M&A is back for London-listed firms, with private equity firms out in force. This morning we got an update from Middle Eastern credit card processor Network International on the size of an offer proposal from a consortium including CVC. Scottish engineering firm Wood Group also updated markets on its artful dodging of Apollo, saying it has finally relented to engage with its suitor.
(Bloomberg) — M&A is back for London-listed firms, with private equity firms out in force. This morning we got an update from Middle Eastern credit card processor Network International on the size of an offer proposal from a consortium including CVC. Scottish engineering firm Wood Group also updated markets on its artful dodging of Apollo, saying it has finally relented to engage with its suitor.
Here’s the key business news from London this morning:
In The City
Network International Holdings Plc: The Middle Eastern credit card processor received a non-binding proposal from CVC Advisers and Francisco Partners regarding a possible cash offer of 387 pence per share. The price represents a 27.7% premium to Network’s closing share price on April 14 and values the company at about £2.06 billion.

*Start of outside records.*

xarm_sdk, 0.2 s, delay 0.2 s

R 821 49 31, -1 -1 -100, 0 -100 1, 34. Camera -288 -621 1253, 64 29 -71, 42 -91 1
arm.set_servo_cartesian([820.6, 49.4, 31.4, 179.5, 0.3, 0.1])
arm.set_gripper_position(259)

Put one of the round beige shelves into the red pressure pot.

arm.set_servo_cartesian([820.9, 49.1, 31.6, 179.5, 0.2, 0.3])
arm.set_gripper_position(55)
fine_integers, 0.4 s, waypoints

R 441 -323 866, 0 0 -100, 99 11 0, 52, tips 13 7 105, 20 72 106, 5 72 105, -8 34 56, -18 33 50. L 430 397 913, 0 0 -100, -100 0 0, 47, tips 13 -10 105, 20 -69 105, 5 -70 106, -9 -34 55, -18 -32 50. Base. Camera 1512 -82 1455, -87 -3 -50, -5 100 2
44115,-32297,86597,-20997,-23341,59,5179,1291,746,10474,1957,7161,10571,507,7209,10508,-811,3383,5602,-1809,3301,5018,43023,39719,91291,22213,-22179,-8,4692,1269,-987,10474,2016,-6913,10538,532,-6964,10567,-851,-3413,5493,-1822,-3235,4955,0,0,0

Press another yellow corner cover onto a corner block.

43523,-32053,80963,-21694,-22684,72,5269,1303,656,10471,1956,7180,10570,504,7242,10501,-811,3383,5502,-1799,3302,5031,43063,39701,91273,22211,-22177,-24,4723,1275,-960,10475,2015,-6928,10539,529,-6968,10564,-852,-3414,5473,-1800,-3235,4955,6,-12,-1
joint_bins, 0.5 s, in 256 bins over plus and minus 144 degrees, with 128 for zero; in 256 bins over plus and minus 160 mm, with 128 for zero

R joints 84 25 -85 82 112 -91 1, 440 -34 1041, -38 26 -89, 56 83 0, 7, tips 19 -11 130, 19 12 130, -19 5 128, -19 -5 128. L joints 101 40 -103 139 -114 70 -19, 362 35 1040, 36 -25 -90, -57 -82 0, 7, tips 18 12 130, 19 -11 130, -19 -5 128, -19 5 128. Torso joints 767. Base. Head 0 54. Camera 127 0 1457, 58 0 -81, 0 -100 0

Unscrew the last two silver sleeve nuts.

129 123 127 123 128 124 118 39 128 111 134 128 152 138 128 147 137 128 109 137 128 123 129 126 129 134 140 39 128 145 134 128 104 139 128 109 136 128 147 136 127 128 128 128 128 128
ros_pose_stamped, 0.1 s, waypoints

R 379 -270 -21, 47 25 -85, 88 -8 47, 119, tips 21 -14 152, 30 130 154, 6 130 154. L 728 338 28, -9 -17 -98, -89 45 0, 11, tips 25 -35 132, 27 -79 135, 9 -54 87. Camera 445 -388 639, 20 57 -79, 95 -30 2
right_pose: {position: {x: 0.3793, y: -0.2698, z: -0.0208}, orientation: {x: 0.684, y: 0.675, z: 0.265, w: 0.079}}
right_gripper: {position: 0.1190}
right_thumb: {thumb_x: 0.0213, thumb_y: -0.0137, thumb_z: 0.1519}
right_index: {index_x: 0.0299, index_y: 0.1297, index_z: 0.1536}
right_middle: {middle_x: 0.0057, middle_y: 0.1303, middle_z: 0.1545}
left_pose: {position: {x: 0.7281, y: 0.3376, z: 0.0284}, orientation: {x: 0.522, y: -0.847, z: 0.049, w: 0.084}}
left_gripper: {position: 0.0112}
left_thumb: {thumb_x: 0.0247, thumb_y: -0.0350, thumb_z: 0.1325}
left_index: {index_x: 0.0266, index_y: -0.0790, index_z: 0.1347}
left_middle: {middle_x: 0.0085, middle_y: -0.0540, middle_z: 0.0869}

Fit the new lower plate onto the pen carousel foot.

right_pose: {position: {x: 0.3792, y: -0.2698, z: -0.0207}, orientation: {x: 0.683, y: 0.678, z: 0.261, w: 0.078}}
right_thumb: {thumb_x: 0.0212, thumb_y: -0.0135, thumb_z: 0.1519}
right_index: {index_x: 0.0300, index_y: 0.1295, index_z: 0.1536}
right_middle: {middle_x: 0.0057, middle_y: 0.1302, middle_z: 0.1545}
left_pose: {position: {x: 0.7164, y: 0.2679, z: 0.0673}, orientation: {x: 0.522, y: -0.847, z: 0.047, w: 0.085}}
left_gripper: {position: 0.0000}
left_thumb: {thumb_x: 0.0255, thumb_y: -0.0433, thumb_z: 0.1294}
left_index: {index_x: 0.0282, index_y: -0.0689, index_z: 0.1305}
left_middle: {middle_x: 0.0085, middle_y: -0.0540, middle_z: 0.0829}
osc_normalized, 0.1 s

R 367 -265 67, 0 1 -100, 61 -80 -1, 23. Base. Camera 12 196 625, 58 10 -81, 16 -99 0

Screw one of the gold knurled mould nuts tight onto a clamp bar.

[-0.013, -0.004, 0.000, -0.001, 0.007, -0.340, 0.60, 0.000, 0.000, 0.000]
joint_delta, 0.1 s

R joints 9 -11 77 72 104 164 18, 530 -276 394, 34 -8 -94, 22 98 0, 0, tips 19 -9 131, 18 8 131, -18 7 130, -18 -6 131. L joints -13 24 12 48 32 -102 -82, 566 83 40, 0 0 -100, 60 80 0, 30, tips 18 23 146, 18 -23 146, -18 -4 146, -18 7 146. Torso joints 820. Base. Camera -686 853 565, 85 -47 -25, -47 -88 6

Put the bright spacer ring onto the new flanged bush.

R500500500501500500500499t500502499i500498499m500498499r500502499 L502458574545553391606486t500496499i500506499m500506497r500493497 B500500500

- Bloomberg reported on Sunday that the consortium had been discussing a potential offer of around 380 pence a share and that Network had been seeking an offer closer to 400 pence a share
John Wood Group Plc: The company decided to engage with Apollo Global Management Inc. to see whether a firm offer can be made for the Scottish engineering firm.
- Apollo earlier this month submitted a final £1.66 billion proposal for Wood, which had already spurned four takeover approaches from the private equity firm
- The date by which Apollo is required to announce a firm intention to bid has been extended to May 17
Ashmore Group Plc: The asset manager recorded its seventh straight quarter of outflows as the emerging markets specialist struggles to contain a client exodus that has cost it tens of billions of dollars in assets.
- Clients pulled $1.1 billion in the three months through March, while overall assets under management rose as performance gains of $1.6 billion in the period offset outflows
In Westminster
Rishi Sunak is expected to receive a boost this week as inflation slips back into single digits, raising hopes that the quickest series of interest-rate increases in three decades is coming to an end. More than half of economists in a Bloomberg News survey now think the Bank of England will refrain from raising its key rate again. Figures this week are expected to show inflation dipping below 10% for the first time since August and a cooling in the red-hot labour market.
Later today, the prime minister will criticise an “anti-maths mindset” that he says is holding back the British economy. In a speech in London, Sunak will say that numeracy is “every bit as essential as reading” and take aim at a “cultural sense that it’s ok to be bad at maths,” according to extracts released by his office.
In Case You Missed It
Teck Resources Ltd. should entertain offers from potential suitors only after it completes the spinoff of its coal assets, according to Norman Keevil, the Canadian miner’s chairman emeritus and controlling shareholder. The 85-year-old magnate delivered his clearest public message to date on how he views the company’s future, as it fights to block an unsolicited $23 billion takeover proposal from Glencore Plc and proceed with its own breakup plan.
The UK’s biggest aviation companies are asking the government for more support to stimulate local production of sustainable aviation fuel in order to meet a goal of reaching net-zero carbon emissions by 2050.
Looking Ahead
EasyJet Plc’s first-half update will be in focus tomorrow. The airline should benefit from travellers trading down during the cost-of-living squeeze, says Bloomberg Intelligence’s Conroy Gaynor. At the same time, EasyJet needs to do more to bring down its own costs, which are higher than those of low-budget peers Ryanair Holdings Plc and Wizz Air Holdings Plc. Barclays analysts recently upgraded the stock to overweight, saying they expect European airlines to have performed well through the quarter and to remain “very confident about trading into summer 2023.”